Don Buehler, chair of the Kansas Water Authority, told the House Committee on Agriculture and Natural Resources on the authority's annual report and implementation framework that demand for state water funding far outstrips available dollars: “we saw 309 applications totaling $380,000,000 in requests, of which we had $18,000,000 available to award. $18,000,000 is a lot of money.”
The report and Julie Lorenz’s implementation presentation lay out an approach the authority says is both “bold and practical”: a two‑year ramp‑up to a 10‑year program that would shift state spending from many small line items to outcome‑driven investment buckets. The framework models a baseline program of $60 million a year with a $30 million enhancement (a $90 million program), and describes a target scenario that Kansans in stakeholder outreach supported of roughly $140 million annually for a fully scaled ten‑year program.

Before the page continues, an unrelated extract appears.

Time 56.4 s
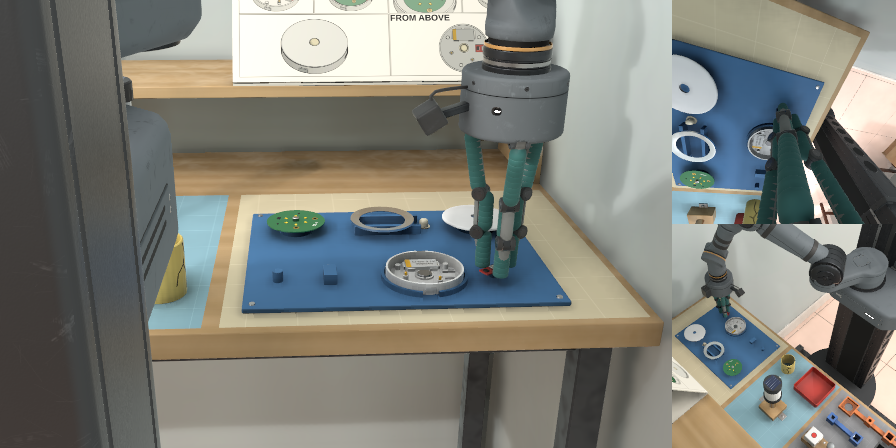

Why it matters: the authority described three core statewide problems — aquifer depletion in western Kansas, reservoir sedimentation and aging infrastructure in the east, and widespread water‑quality impairments — and argued the new framework would prioritize projects that provide measurable, regional outcomes. The report says two‑thirds of Kansans rely on reservoirs for drinking water and that counties overlying key aquifers generate about $57 billion in annual GDP.
Key numbers and program design - Applications and need: Fiscal‑year 2024 saw 309 applications requesting about $380 million with $18 million available; fiscal‑year 2025 saw 286 applications requesting about $227 million with $27 million available. Those figures, the authority said, indicate statewide demand far…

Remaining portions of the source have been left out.